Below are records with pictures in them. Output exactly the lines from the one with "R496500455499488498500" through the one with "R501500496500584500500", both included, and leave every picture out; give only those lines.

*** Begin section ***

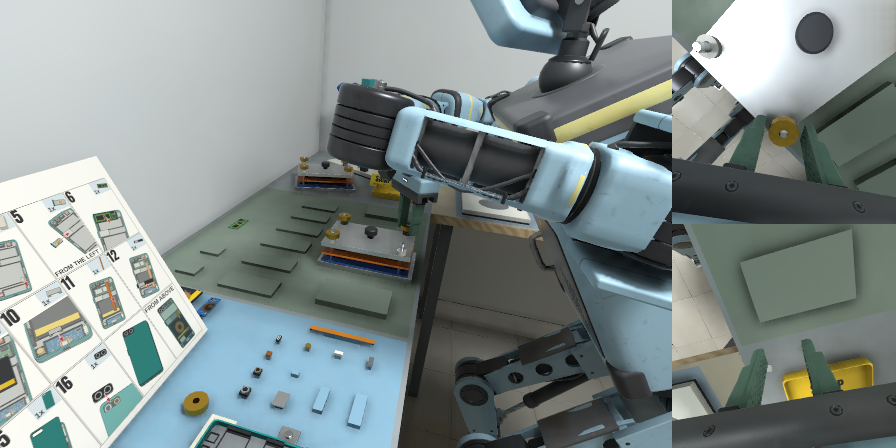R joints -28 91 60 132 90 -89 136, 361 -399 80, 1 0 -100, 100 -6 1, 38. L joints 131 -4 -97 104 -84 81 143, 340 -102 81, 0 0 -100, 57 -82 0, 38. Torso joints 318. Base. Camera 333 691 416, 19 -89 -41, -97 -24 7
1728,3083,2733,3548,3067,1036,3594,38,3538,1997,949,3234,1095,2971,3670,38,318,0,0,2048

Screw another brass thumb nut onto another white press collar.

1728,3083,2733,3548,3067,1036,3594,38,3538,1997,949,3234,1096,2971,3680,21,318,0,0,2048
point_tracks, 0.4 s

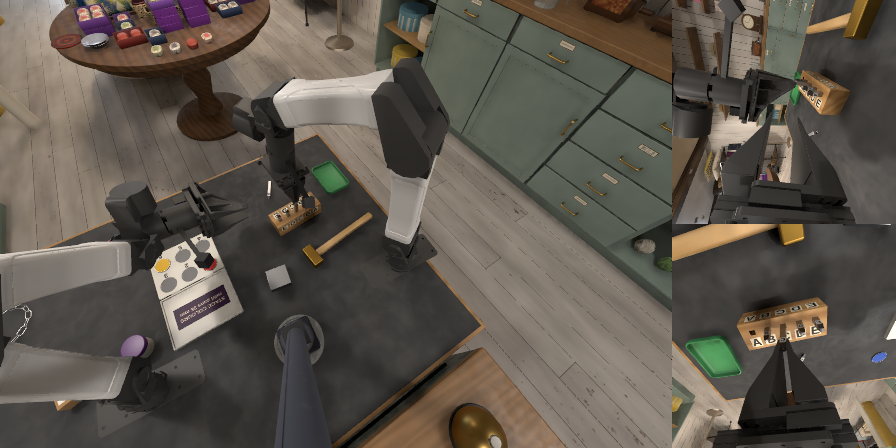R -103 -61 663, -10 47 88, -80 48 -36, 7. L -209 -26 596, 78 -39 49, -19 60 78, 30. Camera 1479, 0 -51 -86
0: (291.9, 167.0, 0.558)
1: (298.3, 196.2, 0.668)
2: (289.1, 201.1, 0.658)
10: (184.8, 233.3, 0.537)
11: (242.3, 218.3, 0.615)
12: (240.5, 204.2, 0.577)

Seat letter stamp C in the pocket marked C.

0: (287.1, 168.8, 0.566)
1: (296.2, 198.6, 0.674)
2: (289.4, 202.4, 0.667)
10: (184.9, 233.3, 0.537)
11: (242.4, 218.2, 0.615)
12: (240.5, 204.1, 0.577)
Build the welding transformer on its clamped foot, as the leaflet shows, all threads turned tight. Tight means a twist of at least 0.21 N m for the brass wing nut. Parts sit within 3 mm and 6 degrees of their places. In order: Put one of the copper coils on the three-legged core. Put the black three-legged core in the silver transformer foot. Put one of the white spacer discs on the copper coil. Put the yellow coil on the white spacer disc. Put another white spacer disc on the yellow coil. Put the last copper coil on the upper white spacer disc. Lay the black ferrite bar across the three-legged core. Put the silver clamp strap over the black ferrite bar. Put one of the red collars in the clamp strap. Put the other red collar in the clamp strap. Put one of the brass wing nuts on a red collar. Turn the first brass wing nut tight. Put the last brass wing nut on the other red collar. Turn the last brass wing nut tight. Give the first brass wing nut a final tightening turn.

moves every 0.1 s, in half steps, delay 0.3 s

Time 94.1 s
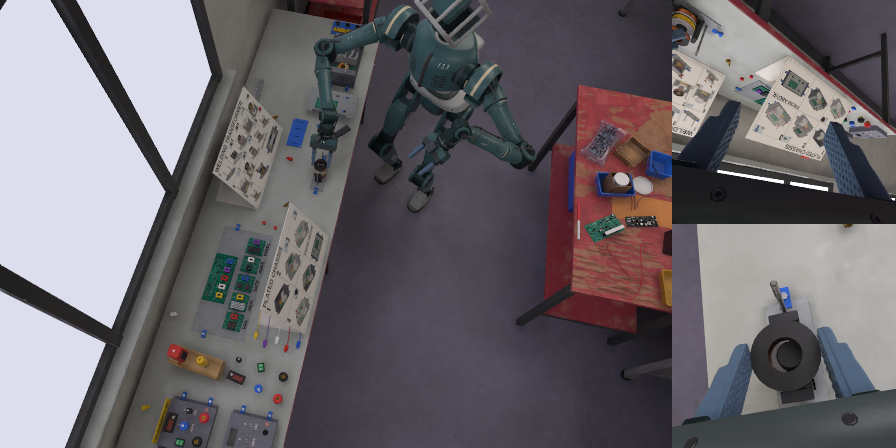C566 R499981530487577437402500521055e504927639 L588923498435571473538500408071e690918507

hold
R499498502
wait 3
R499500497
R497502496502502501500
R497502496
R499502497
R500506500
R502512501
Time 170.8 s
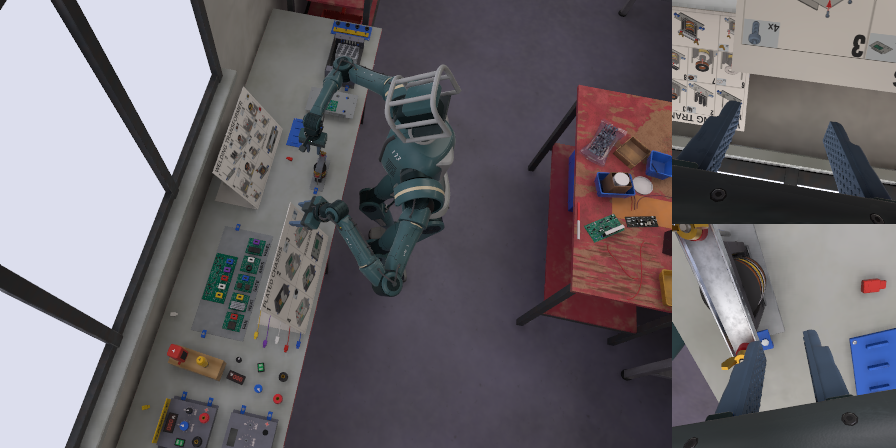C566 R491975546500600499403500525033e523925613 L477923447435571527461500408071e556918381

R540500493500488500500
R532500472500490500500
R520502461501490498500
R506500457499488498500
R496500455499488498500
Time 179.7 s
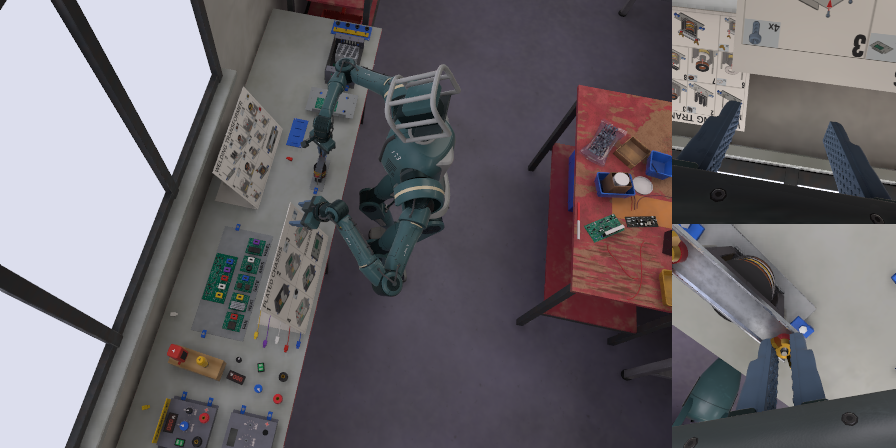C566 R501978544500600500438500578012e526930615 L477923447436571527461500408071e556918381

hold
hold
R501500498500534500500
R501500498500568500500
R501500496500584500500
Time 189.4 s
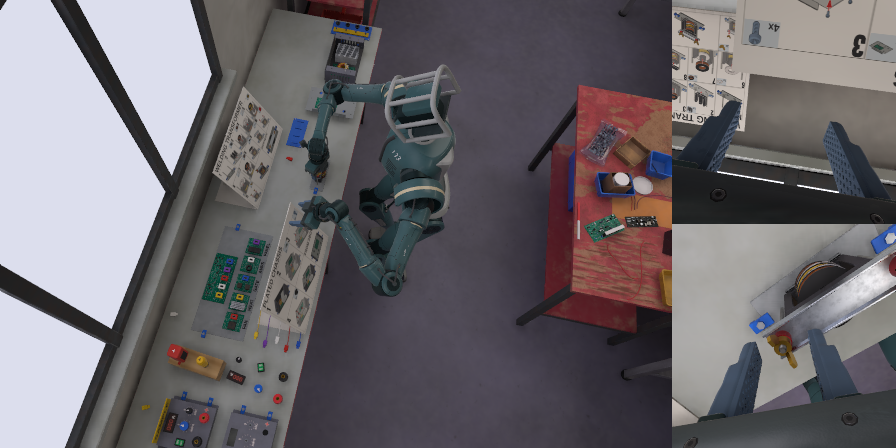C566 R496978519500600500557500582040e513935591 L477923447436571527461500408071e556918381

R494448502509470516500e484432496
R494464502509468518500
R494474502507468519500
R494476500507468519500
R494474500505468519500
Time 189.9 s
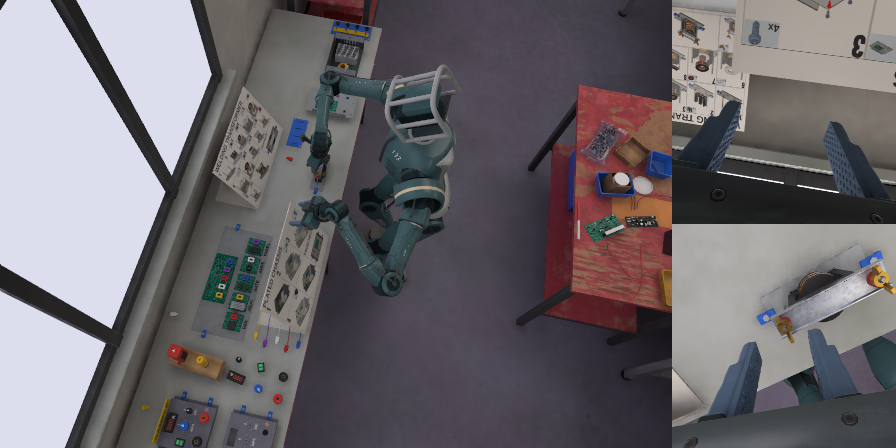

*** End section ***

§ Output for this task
R496500455499488498500
Time 179.7 s
C566 R501978544500600500438500578012e526930615 L477923447436571527461500408071e556918381

hold
hold
R501500498500534500500
R501500498500568500500
R501500496500584500500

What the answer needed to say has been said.